Automation is coming after jobs, from fast food burger flippers to accountants. CBSN examined which jobs are the most at risk:
Some of the jobs on the cutting block include “fast casual cooks” — think McDonald’s and Shake Shack low skilled, low wage employees.
Not too long ago, we reported on one burger chain in California that hired “Flippy”, a robotic kitchen assistant, to cook burgers.
CBSN believes movers, warehouse workers and retail workers including cashiers are also about to get axed because of the introduction of automation. There is also a significant risk that autonomous cars and trucks could disrupt the transportation industry.
To get a glimpse of the coming economic disruption headed to America via the automation tsunami. Deutsche Bank provides a series of visuals (below) indicating the shifting winds created by robots and artificial intelligence.
World robot shipments forecasts by region (DB estimates)
(Source: IFR, Deutsche Securities estimates)
Labour force of More Developed World (MDW) and China (in mln)
(Source: IFR, Deutsche Securities estimates)
Major industrial users of robots
(Source: IFR, Deutsche Securities estimates)
Trade balances in related machinery
(Source: IFR, Deutsche Securities estimates)
And lastly, Deutsche Bank offers a counter-narrative to President Trump’s “Make America Great Again” narrative in the revival of America’s manufacturing industry.
For instance, the bank’s research desk focuses on Nike and other apparel companies that have limited plans on re-shoring their manufacturing facilities in the United States. It is more than likely that these companies will focus on low-wage outsourcing and the introduction of automation, indicating overseas factories will stay put. In a rare case, Adidas recently opened a manufacturing facility in Atlanta, Georgia, however, most of the factory was automated.
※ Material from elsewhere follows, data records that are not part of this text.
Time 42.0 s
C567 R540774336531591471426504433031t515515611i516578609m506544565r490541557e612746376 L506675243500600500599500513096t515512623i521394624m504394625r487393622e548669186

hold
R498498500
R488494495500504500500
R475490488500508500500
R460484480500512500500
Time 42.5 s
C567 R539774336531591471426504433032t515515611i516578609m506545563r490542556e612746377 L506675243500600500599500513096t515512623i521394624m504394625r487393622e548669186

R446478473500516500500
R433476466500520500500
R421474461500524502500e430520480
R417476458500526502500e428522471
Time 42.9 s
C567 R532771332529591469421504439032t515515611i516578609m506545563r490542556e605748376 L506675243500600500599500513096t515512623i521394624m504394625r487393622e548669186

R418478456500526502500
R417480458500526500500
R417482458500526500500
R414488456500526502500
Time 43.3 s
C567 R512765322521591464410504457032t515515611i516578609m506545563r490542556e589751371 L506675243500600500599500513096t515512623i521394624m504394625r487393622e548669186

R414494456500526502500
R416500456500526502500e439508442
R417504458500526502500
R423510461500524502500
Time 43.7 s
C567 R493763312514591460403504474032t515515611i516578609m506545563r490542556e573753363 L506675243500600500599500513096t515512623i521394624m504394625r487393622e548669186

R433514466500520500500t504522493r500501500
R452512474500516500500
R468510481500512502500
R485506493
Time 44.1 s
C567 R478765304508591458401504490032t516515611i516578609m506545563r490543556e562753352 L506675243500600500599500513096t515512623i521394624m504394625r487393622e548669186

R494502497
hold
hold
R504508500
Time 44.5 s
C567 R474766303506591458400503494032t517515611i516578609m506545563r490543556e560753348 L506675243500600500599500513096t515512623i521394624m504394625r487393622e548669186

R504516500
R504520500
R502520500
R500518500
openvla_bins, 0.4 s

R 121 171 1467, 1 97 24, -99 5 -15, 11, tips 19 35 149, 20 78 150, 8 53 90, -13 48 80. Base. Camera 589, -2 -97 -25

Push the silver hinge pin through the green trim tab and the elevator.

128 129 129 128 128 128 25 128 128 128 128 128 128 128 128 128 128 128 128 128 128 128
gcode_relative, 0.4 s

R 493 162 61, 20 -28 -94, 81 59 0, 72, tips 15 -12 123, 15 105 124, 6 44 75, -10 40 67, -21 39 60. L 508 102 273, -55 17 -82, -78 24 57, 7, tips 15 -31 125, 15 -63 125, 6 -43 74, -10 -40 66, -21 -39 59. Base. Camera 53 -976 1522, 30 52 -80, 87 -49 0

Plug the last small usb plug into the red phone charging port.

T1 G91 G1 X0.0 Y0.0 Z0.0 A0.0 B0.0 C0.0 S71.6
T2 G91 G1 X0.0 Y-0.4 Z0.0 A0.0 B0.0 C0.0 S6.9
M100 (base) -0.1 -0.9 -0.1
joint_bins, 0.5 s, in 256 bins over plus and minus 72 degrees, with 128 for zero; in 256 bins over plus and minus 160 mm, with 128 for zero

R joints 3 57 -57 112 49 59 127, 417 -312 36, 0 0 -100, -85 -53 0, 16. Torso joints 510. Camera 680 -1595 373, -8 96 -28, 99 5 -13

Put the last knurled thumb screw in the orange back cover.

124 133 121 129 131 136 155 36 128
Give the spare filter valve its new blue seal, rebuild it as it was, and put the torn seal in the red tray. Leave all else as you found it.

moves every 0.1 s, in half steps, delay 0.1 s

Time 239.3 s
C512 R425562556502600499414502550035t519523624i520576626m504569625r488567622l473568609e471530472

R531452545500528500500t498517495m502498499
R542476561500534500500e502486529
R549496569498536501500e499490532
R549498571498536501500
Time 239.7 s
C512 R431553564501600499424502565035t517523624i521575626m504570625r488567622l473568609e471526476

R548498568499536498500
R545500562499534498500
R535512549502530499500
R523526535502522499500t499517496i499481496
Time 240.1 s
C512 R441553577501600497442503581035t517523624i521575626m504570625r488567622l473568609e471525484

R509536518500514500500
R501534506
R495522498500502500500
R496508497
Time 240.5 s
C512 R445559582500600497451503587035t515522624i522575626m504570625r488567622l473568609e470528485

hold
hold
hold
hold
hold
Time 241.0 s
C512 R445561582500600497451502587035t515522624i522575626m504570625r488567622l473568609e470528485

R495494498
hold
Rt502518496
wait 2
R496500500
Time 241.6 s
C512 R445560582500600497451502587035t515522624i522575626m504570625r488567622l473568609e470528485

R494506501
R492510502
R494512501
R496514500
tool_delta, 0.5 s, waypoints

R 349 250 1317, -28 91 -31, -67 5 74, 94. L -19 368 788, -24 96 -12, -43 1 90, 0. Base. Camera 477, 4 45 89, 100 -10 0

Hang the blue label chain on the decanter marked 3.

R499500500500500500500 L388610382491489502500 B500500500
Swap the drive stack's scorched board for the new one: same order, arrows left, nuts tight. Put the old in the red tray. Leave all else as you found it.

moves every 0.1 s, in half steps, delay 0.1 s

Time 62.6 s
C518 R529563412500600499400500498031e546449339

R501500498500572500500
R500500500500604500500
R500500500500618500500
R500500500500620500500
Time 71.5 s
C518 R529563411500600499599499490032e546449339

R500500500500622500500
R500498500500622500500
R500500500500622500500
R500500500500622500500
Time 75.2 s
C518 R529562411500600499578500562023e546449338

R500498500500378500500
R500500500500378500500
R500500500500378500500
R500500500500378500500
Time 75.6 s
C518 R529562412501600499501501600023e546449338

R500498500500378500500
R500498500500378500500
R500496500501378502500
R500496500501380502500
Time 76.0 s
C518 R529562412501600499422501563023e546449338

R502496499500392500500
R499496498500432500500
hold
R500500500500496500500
“Nike and other apparel companies employ similar types of robotic setups in their factories. Of course, the pursuit of lower manufacturing costs has been a crucial part of textile and footwear manufacturing since at least the industrial revolution.
The nature of cost reduction is changing, though. In the past decade, most cost optimization took the form of geographic relocation as firms moved production to China and then Vietnam as they sought lower-wage workers. But despite the rise in labor costs in these countries, a migration to new lower-wage nations is unlikely.
It is true that a lot of noise has been made about re-shoring to developed countries, particularly the US. Adidas has opened a partially automated factory in Atlanta, while Under Armour has discussed plans to open a manufacturing center in Baltimore.
So far, though, the large apparel groups have not done this en masse. True, Adidas has said it wishes to increase the output of its Speedfactories in Ansbach and Atlanta to 1m pairs of shoes each year by 2020. But this is equivalent to just one day’s requirement.
The ‘real’ investment by Adidas in its Speedfactory programme has already taken place in Vietnam. The world’s largest shoe contract manufacturers have invested over $200m each year recently to automate production lines that produce over 50m pairs of shoes each year. Rival Nike has completed a similar plan with its manufacturing partners. Its automation investment in China and Vietnam has been very fruitful for the company.”
To sum up, the coming jobs apocalypse driven by debt, demographics, and automation could displace tens of millions of bottom-tier jobs. In return, this transition could trigger significant economic disruptions, which could only accelerate into the 2020s. The magnitude of today’s workforce shift is expected to match that of the automation of agriculture from 1900 to 1940. The automation of farming transformed America’s economy and severely disrupted labor markets, ultimately climaxing into the Great Depression and subsequent world war.